S8 Fig. Overview of the computational method.

(A) Raw bioluminescence traces are collected from cultured cells. Since the method is mainly dependent on amplitude over time, longer experiments yield more identifiable damping rates. (B) Raw traces are detrended and denoised. This can be accomplished using a variety of methods, including the discrete wavelet transform. (C) The window of the oscillations (amplitude vs. time) is plotted on a semi-log axis to make the exponential damping apparent. Window functions can be calculated using a Hilbert transform, or simply by using the absolute value of the local peaks (as was done here). A linear regression of the window function in semi-log space will yield both the initial amplitude (intercept) and damping rate (slope), with care being taken to avoid the over-influence of outlier points. Standard statistical techniques could then be used to verify that differences in slope are indeed significant.

(EPS)

S1 Table. A model of the mammalian core circadian feedback loop, from Hirota et al., 2012 [28].

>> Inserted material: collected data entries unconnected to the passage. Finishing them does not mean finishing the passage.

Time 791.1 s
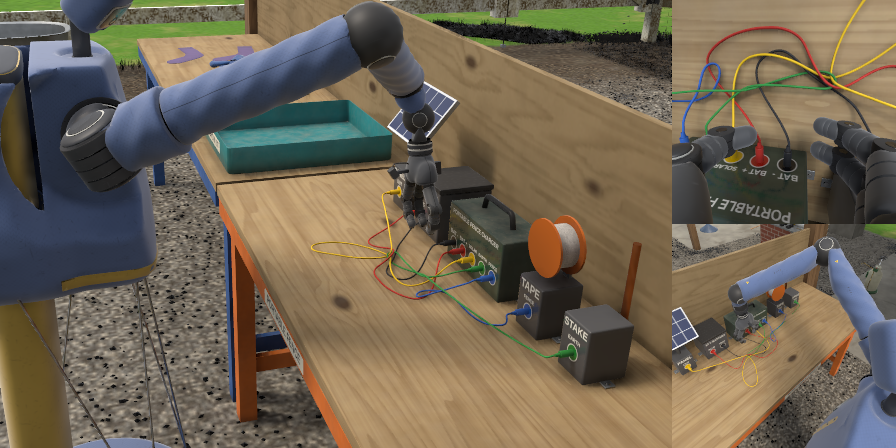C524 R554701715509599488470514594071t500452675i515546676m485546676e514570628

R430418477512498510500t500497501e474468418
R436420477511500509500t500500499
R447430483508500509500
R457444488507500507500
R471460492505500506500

Lower case letters (p: Per, c1: Cry1, c2: Cry2) are mRNA state variables. Uppercase letters (P: PER, C1: CRY1, C2: CRY2) are the free (cytosolic) proteins. C1N: CRY1 and C2N: CRY2 are the nuclear proteins.

(PDF)

S2 Table. Parameter values for the model in S1 Table.

Nominal values for the kinetic parameters are shown below, as published in Hirota et al., 2012 [28].

(PDF)

S3 Table. Simple model of transcription-translation oscillations with intrinsic and extrinsic noise.

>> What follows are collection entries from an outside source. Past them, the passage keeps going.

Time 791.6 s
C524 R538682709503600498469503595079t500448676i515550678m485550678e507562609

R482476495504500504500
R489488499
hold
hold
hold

A model with both intrinsic and extrinsic noise, developed to examine the effect of each noise source on population-level amplitudes. Intrinsic noise is generated by simulating the solution stochastically using GillesPy. Extrinsic noise is generated by varying the free-running period, t _c. Equations adapted from [35].

(PDF)

S4 Table. Multivariable linear regression results.

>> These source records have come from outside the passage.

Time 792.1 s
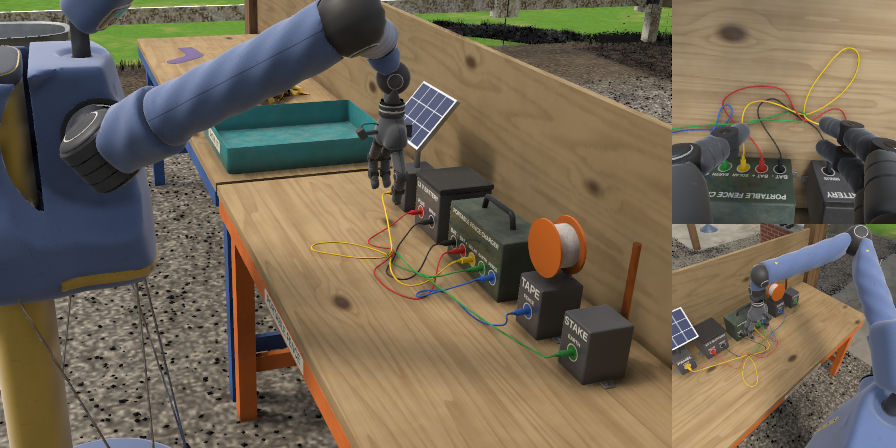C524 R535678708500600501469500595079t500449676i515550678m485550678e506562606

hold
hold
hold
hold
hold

Fit statistics that demonstrate the effect of each other fitted parameter on damping rate. Of particular note is the perturbation type categorical variable, which demonstrates that the presence of siRNA perturbation increases damping rate on average, controlling for changes in other variables. Higher amplitude is also correlated with higher damping rate. However, in total damping rate is poorly predicted by the other fitted variables (R ² = 0.169), indicating it describes an independent oscillatory feature.

(PDF)

Data Availability

All experimental data used in this study are already available from the supplemental info of the original manuscripts. All computer codes used to generate the figures and perform statistical analyses are available online at https://github.com/pstjohn/decay-methods.

Funding Statement

This work was supported by the National Institutes of Health/National Institute of General Medical Sciences (nih.gov) under award number 1R01GM096873-01 to FJD, and by the Institute for Collaborative Biotechnologies (icb.ucsb.edu) through grant W911NF-09-0001 to FJD from the U.S. Army Research Office. The content of the information does not necessarily reflect the position or the policy of the Government, and no official endorsement should be inferred. The funders had no role in study design, data collection and analysis, decision to publish, or preparation of the manuscript.